Question

What is $ \int{\dfrac{{{\tan }^{2}}x}{\sec x}dx} $ ?

Answer 1

Hint: We first use the trigonometric form of $ {{\tan }^{2}}x={{\sec }^{2}}x-1 $ to simplify the fraction form of $ \dfrac{{{\tan }^{2}}x}{\sec x} $ . Then we break the integration in two parts and use the integral form of $ \int{\cos xdx}=\sin x $ and $ \int{\sec xdx}=\log \left| \sec x+\tan x \right| $ . We use an integral constant to find the final solution.

Complete step by step solution:
We first need to convert the numerator of the fraction $ \dfrac{{{\tan }^{2}}x}{\sec x} $ into the form of $ {{\tan }^{2}}x={{\sec }^{2}}x-1 $ .
We now simplify the given fraction in the form of
 $ \dfrac{{{\tan }^{2}}x}{\sec x}=\dfrac{{{\sec }^{2}}x-1}{\sec x}=\sec x-\dfrac{1}{\sec x} $ .
We know that
 $ \dfrac{1}{\sec x}=\cos x $ which gives $ \dfrac{{{\tan }^{2}}x}{\sec x}=\sec x-\cos x $ .
Now we integrate the function separately and get
 $ \int{\dfrac{{{\tan }^{2}}x}{\sec x}dx}=\int{\left( \sec x-\cos x \right)dx} $ .
The function gets separated and gives
 $ \int{\left( \sec x-\cos x \right)dx}=\int{\sec xdx}-\int{\cos xdx} $ .
We know that $ \int{\sec xdx}=\log \left| \sec x+\tan x \right| $ and $ \int{\cos xdx}=\sin x $ .
Therefore, the integral form is
 $ \int{\left( \sec x-\cos x \right)dx}=\log \left| \sec x+\tan x \right|-\sin x+c $ .
Here $ c $ is the integral constant.
Therefore, the solution of $ \int{\dfrac{{{\tan }^{2}}x}{\sec x}dx} $ is $ \log \left| \sec x+\tan x \right|-\sin x+c $ .
So, the correct answer is “ $ \log \left| \sec x+\tan x \right|-\sin x+c $ .”.

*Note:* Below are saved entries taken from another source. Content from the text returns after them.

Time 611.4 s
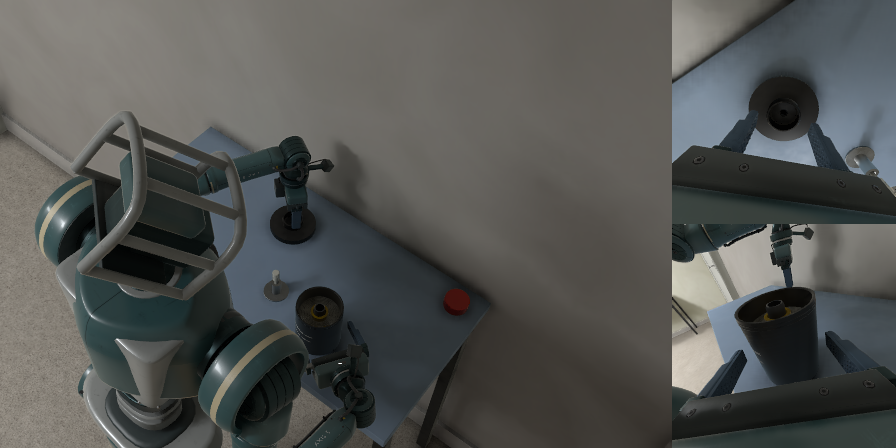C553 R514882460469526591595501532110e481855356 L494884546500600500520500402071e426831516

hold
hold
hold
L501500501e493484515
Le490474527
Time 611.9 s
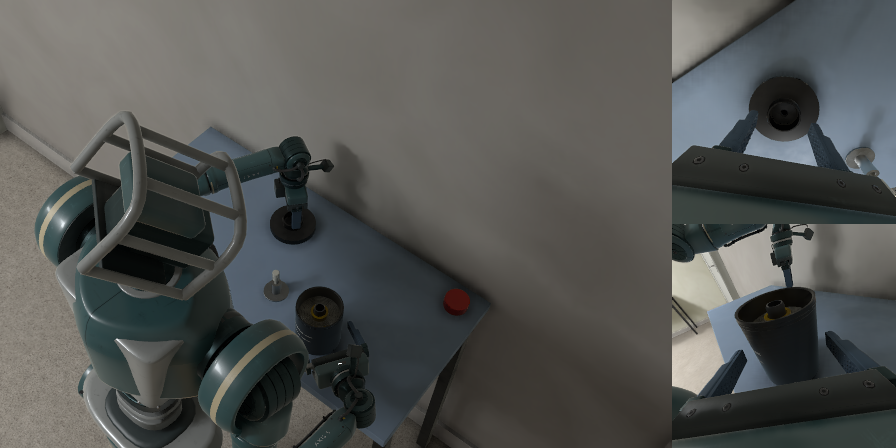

Note: We can also solve the integration using the base change for the variable $ z=\tan x $ . In that case the sum gets complicated but the final solution would be the same. It is better to watch out for the transformations in the trigonometric forms in the fractions and take that as the change in the variable.